Horrible degradation of performance using Galaxy and MongoDB Atlas

renanccastro · August 12, 2021, 9:33pm

Hi, Spyridon.

shouldn’t the response time for pub/sub stay low based on the redis server

That’s not exactly true! If your DB is not ok, redis-oplog won’t do much. On every change event, redis-oplog fetches a full copy of the changed document before propagating the changes. If your db is slow, this will be slow too!

On the other hand, if you saw degradation without changes in your code or changes in the audience, there is a big chance it’s in your DB.

hemalr87 · August 13, 2021, 5:46am

Going to add my voice to those having the scanned/returned ratio has gone above 10,000 issue (10,000 because I got sick and tired of getting this message too frequently at a lower limit). I’ve been trying to debug it for months - it doesn’t seem to cause any performance problems.
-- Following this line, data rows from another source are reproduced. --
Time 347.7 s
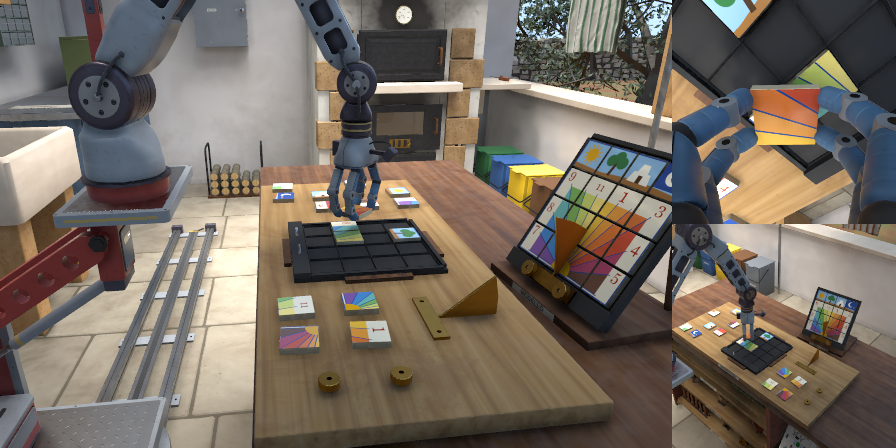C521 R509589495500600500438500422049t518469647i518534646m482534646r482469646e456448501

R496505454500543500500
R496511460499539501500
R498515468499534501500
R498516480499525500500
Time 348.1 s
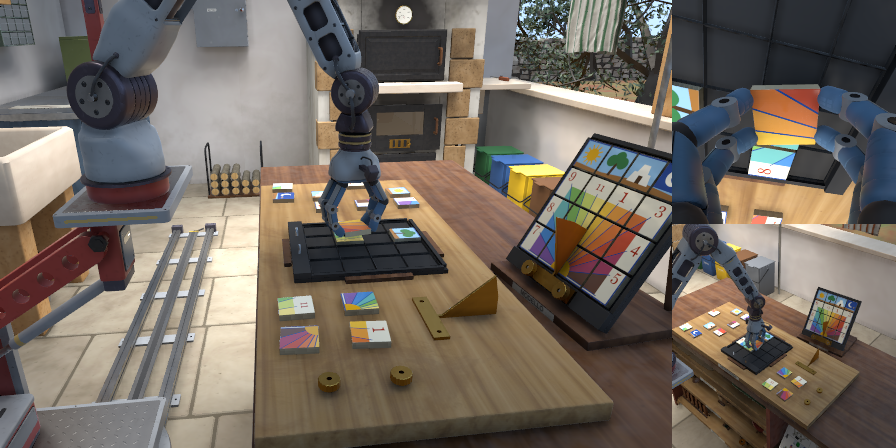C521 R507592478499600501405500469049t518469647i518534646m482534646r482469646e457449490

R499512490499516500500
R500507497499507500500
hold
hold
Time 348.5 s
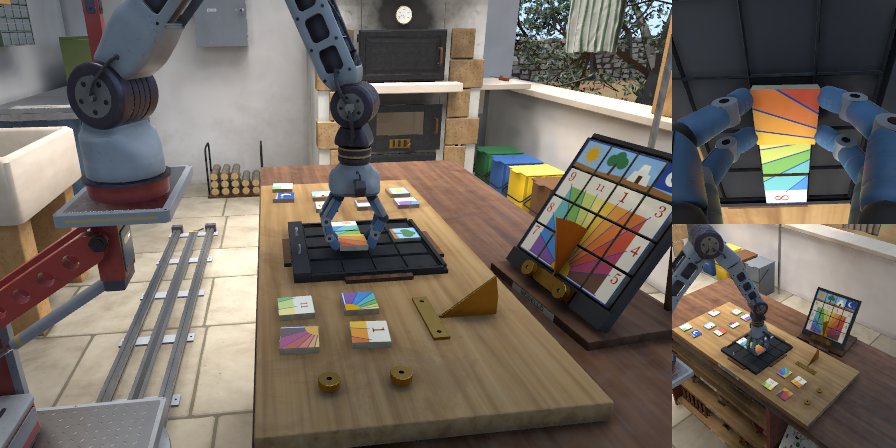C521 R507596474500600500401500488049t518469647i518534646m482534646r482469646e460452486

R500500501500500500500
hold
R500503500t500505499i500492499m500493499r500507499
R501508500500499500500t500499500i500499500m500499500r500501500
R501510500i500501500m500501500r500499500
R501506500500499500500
Hunch I’d like to get others’ thoughts on:
One idea I had was that this is being triggered by lots of count() operations. And anecdotally, reducing these has led to fewer triggers (I haven’t yet been able to completely remove/reduce the count operations to test this though and not sure I will be able to).

rjdavid · August 13, 2021, 9:45am

What did you replace it with? countDocuments()?

hemalr87 · August 13, 2021, 10:44am

No, I decided to store the counts in question (3 of them for each user) on the database instead (under the users collection).

It’s a dirty and ugly solution but provided a huge spike in performance. Particularly as the count() code I was using was via the performant counts package - so it would have been running the count every 30 seconds (the interval I had set). Multiply that by so many users and multiple sessions and it adds up.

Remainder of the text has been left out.